AgentManager->>WebClient: conversation.item.create (assistant role)
WebClient->>User: Displays final verdict
- Check out the configs in
src/app/agentConfigs
. The example above is a minimal demo that illustrates the core concepts. - frontDeskAuthentication Guides the user through a step-by-step authentication flow, confirming each value character-by-character, authenticates the user with a tool call, and then transfers to another agent. Note that the second agent is intentionally "bored" to show how to prompt for personality and tone.
- customerServiceRetail Also guides through an authentication flow, reads a long offer from a canned script verbatim, and then walks through a complex return flow which requires looking up orders and policies, gathering user context, and checking with
o4-mini
to ensure the return is eligible. To test this flow, say that you'd like to return your snowboard and go through the necessary prompts!
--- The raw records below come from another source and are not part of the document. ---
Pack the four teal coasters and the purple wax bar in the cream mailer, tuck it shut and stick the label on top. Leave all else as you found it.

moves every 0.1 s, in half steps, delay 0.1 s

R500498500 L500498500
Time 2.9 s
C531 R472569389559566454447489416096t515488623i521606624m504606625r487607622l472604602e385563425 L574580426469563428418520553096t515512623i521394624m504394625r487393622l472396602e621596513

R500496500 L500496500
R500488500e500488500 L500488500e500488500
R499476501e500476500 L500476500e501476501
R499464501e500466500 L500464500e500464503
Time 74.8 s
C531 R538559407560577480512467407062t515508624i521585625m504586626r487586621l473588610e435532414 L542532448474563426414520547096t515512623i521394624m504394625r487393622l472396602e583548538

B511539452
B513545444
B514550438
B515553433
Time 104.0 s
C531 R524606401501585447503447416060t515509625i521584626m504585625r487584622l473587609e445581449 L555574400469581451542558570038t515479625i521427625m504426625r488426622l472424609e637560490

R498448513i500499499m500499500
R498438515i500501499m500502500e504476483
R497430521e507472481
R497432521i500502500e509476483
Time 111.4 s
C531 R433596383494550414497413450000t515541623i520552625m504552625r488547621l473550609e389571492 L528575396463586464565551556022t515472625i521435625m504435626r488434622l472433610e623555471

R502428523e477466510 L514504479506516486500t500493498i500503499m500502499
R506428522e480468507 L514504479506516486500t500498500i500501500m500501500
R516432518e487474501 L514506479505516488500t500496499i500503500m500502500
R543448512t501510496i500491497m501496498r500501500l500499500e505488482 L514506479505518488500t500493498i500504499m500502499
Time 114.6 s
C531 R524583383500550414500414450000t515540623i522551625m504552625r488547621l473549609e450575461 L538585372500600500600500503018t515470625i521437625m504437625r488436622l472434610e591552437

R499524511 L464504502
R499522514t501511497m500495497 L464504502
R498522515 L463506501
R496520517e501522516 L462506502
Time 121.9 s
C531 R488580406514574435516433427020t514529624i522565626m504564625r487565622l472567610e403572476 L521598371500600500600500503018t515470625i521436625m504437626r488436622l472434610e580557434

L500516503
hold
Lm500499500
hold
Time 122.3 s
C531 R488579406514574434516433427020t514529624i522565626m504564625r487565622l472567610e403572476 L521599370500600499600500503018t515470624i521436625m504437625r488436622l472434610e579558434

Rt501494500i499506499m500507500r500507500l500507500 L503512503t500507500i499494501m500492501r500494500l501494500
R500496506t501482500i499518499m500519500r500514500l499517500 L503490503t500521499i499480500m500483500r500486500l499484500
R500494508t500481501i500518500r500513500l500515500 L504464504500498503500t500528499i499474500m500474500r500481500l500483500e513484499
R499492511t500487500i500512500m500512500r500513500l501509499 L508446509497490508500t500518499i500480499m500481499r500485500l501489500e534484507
- You can copy these to make your own multi-agent voice app! Once you make a new agent set config, add it to
src/app/agentConfigs/index.ts
and you should be able to select it in the UI in the "Scenario" dropdown menu. - To see how to define tools and toolLogic, including a background LLM call, see src/app/agentConfigs/customerServiceRetail/returns.ts
- To see how to define a detailed personality and tone, and use a prompt state machine to collect user information step by step, see src/app/agentConfigs/frontDeskAuthentication/authentication.ts
- To see how to wire up Agents into a single Agent Set, see src/app/agentConfigs/frontDeskAuthentication/index.ts
- If you want help creating your own prompt using these conventions, we've included a metaprompt here, or you can use our Voice Agent Metaprompter GPT
Assistant messages are checked for safety and compliance using a guardrail function before being finalized in the transcript. This is implemented in src/app/hooks/useHandleServerEvent.ts
as the processGuardrail
function, which is invoked on each assistant message to run a moderation/classification check. You can review or customize this logic by editing the processGuardrail
function definition and its invocation inside useHandleServerEvent
.
- You can select agent scenarios in the Scenario dropdown, and automatically switch to a specific agent with the Agent dropdown.
- The conversation transcript is on the left, including tool calls, tool call responses, and agent changes. Click to expand non-message elements.
- The event log is on the right, showing both client and server events. Click to see the full payload.
- On the bottom, you can disconnect, toggle between automated voice-activity detection or PTT, turn off audio playback, and toggle logs.